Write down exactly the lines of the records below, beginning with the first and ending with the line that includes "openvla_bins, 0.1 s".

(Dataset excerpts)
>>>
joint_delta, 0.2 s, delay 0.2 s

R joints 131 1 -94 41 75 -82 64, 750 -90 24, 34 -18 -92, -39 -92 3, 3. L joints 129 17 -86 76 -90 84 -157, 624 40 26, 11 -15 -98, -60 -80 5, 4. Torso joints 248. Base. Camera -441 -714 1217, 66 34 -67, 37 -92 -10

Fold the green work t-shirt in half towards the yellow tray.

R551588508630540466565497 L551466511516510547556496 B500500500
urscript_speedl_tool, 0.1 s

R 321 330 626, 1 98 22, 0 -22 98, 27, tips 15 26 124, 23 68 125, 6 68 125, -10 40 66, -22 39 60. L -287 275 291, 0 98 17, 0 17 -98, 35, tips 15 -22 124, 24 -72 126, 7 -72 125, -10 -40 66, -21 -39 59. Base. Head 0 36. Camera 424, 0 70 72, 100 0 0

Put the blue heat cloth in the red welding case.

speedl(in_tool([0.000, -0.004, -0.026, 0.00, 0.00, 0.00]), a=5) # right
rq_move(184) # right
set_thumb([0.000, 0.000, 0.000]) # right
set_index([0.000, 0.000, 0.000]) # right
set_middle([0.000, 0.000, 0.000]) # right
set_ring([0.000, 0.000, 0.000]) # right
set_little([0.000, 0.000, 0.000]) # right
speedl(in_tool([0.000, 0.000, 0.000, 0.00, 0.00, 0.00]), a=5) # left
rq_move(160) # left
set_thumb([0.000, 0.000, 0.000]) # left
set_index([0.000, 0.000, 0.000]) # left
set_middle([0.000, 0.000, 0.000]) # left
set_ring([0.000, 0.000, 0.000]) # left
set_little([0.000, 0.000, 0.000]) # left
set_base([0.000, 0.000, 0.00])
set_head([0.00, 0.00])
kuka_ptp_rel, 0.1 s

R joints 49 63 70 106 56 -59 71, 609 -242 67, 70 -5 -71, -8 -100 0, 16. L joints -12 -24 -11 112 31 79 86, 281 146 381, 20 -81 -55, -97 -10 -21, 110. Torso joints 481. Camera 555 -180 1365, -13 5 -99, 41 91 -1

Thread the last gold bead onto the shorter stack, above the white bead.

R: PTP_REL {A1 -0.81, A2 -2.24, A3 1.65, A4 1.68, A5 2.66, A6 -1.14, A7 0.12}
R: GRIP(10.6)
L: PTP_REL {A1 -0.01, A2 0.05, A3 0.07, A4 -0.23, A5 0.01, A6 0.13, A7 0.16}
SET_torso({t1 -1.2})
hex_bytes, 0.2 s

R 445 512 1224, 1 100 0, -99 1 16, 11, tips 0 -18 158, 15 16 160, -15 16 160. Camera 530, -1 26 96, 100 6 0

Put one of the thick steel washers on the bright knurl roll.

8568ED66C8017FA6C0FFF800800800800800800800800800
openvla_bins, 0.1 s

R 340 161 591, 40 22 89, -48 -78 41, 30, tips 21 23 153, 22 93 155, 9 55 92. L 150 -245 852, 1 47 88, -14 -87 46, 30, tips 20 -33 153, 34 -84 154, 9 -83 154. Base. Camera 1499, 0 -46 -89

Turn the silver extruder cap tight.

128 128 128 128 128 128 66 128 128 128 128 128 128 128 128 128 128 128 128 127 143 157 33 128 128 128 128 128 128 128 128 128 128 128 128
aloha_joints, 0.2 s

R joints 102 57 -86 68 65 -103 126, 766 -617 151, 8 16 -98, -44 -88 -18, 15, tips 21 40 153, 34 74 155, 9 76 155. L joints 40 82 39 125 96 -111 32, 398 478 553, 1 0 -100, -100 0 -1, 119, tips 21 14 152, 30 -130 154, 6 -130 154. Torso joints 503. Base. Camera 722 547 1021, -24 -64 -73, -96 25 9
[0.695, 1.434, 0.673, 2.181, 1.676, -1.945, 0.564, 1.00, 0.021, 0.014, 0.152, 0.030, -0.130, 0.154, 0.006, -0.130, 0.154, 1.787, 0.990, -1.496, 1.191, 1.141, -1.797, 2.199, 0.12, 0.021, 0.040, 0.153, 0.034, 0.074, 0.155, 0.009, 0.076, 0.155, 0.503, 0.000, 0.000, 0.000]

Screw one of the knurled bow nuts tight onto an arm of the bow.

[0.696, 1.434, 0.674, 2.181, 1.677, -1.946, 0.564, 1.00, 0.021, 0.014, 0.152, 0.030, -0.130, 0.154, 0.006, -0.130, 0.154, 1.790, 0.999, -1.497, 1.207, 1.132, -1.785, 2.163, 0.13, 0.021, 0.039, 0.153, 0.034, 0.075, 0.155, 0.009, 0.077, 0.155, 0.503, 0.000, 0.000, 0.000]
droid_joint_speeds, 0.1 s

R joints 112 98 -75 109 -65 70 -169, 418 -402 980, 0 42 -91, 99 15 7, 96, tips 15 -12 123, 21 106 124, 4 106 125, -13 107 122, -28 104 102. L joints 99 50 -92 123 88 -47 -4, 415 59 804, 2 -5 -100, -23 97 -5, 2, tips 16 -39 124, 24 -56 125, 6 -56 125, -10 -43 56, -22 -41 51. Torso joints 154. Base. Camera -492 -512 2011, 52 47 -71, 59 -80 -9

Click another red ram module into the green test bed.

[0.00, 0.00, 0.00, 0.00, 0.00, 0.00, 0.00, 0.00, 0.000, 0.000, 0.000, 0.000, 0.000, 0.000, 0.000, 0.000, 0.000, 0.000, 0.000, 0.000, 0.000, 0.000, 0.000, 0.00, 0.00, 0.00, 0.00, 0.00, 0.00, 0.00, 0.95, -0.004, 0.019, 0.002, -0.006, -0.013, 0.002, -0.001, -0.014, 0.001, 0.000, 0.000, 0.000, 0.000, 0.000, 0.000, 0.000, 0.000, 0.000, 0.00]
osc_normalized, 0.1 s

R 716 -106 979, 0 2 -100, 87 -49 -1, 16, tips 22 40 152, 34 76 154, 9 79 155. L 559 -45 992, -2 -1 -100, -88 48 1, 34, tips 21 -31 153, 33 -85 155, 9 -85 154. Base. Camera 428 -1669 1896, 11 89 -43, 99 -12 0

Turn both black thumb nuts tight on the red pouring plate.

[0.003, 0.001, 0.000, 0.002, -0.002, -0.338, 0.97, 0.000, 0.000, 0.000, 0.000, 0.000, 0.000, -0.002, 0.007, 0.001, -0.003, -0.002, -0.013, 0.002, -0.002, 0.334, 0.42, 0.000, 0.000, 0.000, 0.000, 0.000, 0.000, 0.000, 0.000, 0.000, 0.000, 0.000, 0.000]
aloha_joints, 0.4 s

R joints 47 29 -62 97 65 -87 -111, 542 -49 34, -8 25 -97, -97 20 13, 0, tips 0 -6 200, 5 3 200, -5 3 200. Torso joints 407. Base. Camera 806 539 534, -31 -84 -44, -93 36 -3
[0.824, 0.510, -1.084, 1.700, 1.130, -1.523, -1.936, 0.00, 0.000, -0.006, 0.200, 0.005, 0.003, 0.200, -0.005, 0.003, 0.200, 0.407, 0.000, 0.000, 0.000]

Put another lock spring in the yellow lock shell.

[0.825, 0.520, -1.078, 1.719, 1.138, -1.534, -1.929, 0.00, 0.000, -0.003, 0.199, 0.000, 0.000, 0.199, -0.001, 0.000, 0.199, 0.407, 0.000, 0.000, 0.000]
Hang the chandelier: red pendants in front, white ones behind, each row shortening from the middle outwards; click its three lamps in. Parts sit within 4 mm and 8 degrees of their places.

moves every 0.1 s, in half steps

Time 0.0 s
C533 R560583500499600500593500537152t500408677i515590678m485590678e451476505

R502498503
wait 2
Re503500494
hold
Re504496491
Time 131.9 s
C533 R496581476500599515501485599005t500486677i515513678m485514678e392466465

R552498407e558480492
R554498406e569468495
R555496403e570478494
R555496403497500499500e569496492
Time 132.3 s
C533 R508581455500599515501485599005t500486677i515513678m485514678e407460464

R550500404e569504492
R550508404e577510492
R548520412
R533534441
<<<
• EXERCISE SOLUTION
joint_delta, 0.2 s, delay 0.2 s

R joints 131 1 -94 41 75 -82 64, 750 -90 24, 34 -18 -92, -39 -92 3, 3. L joints 129 17 -86 76 -90 84 -157, 624 40 26, 11 -15 -98, -60 -80 5, 4. Torso joints 248. Base. Camera -441 -714 1217, 66 34 -67, 37 -92 -10

Fold the green work t-shirt in half towards the yellow tray.

R551588508630540466565497 L551466511516510547556496 B500500500
urscript_speedl_tool, 0.1 s

R 321 330 626, 1 98 22, 0 -22 98, 27, tips 15 26 124, 23 68 125, 6 68 125, -10 40 66, -22 39 60. L -287 275 291, 0 98 17, 0 17 -98, 35, tips 15 -22 124, 24 -72 126, 7 -72 125, -10 -40 66, -21 -39 59. Base. Head 0 36. Camera 424, 0 70 72, 100 0 0

Put the blue heat cloth in the red welding case.

speedl(in_tool([0.000, -0.004, -0.026, 0.00, 0.00, 0.00]), a=5) # right
rq_move(184) # right
set_thumb([0.000, 0.000, 0.000]) # right
set_index([0.000, 0.000, 0.000]) # right
set_middle([0.000, 0.000, 0.000]) # right
set_ring([0.000, 0.000, 0.000]) # right
set_little([0.000, 0.000, 0.000]) # right
speedl(in_tool([0.000, 0.000, 0.000, 0.00, 0.00, 0.00]), a=5) # left
rq_move(160) # left
set_thumb([0.000, 0.000, 0.000]) # left
set_index([0.000, 0.000, 0.000]) # left
set_middle([0.000, 0.000, 0.000]) # left
set_ring([0.000, 0.000, 0.000]) # left
set_little([0.000, 0.000, 0.000]) # left
set_base([0.000, 0.000, 0.00])
set_head([0.00, 0.00])
kuka_ptp_rel, 0.1 s

R joints 49 63 70 106 56 -59 71, 609 -242 67, 70 -5 -71, -8 -100 0, 16. L joints -12 -24 -11 112 31 79 86, 281 146 381, 20 -81 -55, -97 -10 -21, 110. Torso joints 481. Camera 555 -180 1365, -13 5 -99, 41 91 -1

Thread the last gold bead onto the shorter stack, above the white bead.

R: PTP_REL {A1 -0.81, A2 -2.24, A3 1.65, A4 1.68, A5 2.66, A6 -1.14, A7 0.12}
R: GRIP(10.6)
L: PTP_REL {A1 -0.01, A2 0.05, A3 0.07, A4 -0.23, A5 0.01, A6 0.13, A7 0.16}
SET_torso({t1 -1.2})
hex_bytes, 0.2 s

R 445 512 1224, 1 100 0, -99 1 16, 11, tips 0 -18 158, 15 16 160, -15 16 160. Camera 530, -1 26 96, 100 6 0

Put one of the thick steel washers on the bright knurl roll.

8568ED66C8017FA6C0FFF800800800800800800800800800
openvla_bins, 0.1 s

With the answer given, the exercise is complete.